La tranquilidad en Japón se vio interrumpida este martes 28 de julio de 2026 tras registrarse un fuerte sismo de magnitud 7,1 en la escala Richter. El movimiento telúrico ocurrió a las 16:27, hora local, con epicentro en la prefectura de Kumamoto, situada en la isla de Kyushu, a una profundidad de apenas diez kilómetros. El impacto inicial activó los protocolos de emergencia ante el riesgo de un maremoto.
El saldo preliminar de las autoridades confirma al menos 50 personas heridas que debieron ser hospitalizadas y 12 edificios colapsados, entre ellos una sección del centro comercial Aeon Mall en Kumamoto, donde los equipos de rescate trabajan para asistir a los afectados. Asimismo, se reportaron múltiples incendios y daños estructurales severos en carreteras, puentes y en el sistema ferroviario, incluyendo la interrupción temporal de los trenes de alta velocidad Shinkansen.

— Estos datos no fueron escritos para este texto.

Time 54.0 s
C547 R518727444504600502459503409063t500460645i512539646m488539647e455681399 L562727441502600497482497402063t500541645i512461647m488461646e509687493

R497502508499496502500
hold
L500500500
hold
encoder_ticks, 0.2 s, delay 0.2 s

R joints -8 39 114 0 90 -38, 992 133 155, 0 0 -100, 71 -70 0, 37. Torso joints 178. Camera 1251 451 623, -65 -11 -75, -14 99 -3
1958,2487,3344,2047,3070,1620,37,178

Como medida preventiva, la Agencia Meteorológica de Japón emitió una alerta de tsunami con previsión de olas de hasta un metro para varias prefecturas de la región, como Nagasaki, Kagoshima y Fukuoka. Sin embargo, pocas horas después la medida fue levantada al comprobarse que no existía peligro de un desastre marítimo. En cuanto a la infraestructura energética, más de 45.000 hogares quedaron sin suministro eléctrico en la zona afectada, aunque las centrales nucleares de Sendai y Genkai operan con normalidad sin anomalías registradas.
Japón se encuentra ubicado en el llamado Anillo de Fuego del Pacífico, una de las franjas con mayor actividad sísmica y volcánica del planeta. Pese a que el país cuenta con estrictas normas de construcción antisísmica, la poca profundidad de este evento ha generado daños materiales considerables que mantienen a los servicios de emergencia en alerta máxima.